输入

长方形区域的宽度和高度，所以我们可以计算出矩形方面/地步。

Rectangle area width and height, so we could calculate rectangle aspect/proportions.

N是我们希望使用的相同的大小来调整方块的数量每

N is the number of squares that we want to resize using the same size for each.

输出

查找，将适合我们的容器的大部分最佳平方大小。例如

Find the optimal squares size that would fit most part of our container. For example

containerWidth = 200;
containerHeight = 100;
n = 8;

在这种情况下，squaresSize应该是50，适合大多数的矩形区域。

In this case squaresSize should be 50 to fit most of rectangle area.

我试过

我已经尝试过计算集装箱的数学区域，然后将其划分为正方形的数量，采取了平方根得到每平方米面积。但是，这是理想的平方大小，所以它douesn't尊重相对于容器矩形，每平方米的地方。

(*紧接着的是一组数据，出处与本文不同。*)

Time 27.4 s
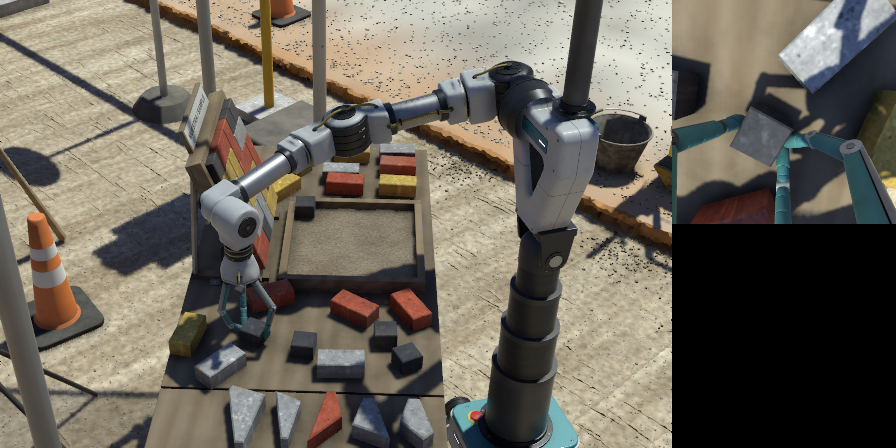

I already tried to calculate container math area and then divide it to the number of squares to get each square area by taking a square root. But this is the ideal square size, so it douesn't respect each square place relative to container rectangle.

真正purpouse

我试图让scallable的用户界面，这将汲取尽可能多的正方形物体在长方形容器，因为它是可能的。

I trying to make scallable user interface, that would draw as much square objects in rectangle container as it is possible.

推荐答案

让取值是每平方米（宽度和高度）的大小。然后，你要解决的最优化问题

Let S be the size of each square (width and height). Then you want to solve the optimization problem

  maximize S
subject to floor(Width / S) * floor(Height / S) >= n
           S >= 0

可行域范围 [0，S *] ，其中 S * 是最佳的解决方案。

The feasible region is a range [0, S*], where S* is the optimal solution.

我们知道 S * S * N'LT =宽*高所有可行取值;也就是说， S＆LT; =开方（宽*高/ N）

We know that S * S * n <= Width * Height for all feasible S; that is, S <= sqrt(Width * Height / n).

所以，你可以简单的二进制搜索的范围 [0，开方（宽*高/ N）] 为最大值S 为其地板（宽/ S）*楼（身高/ S）＆GT;。= N

So you can simply binary search the range [0, sqrt(Width * Height / n)] for the largest value of S for which floor(Width / S) * floor(Height / S) >= n.

一旦你的最佳 S * ，你会把你的方块放入容器中网格地板（宽/ S *）列和地板（身高/ S *）行。

Once you have the optimal S*, you will place your squares into the container in a grid with floor(Width / S*) columns and floor(Height / S*) rows.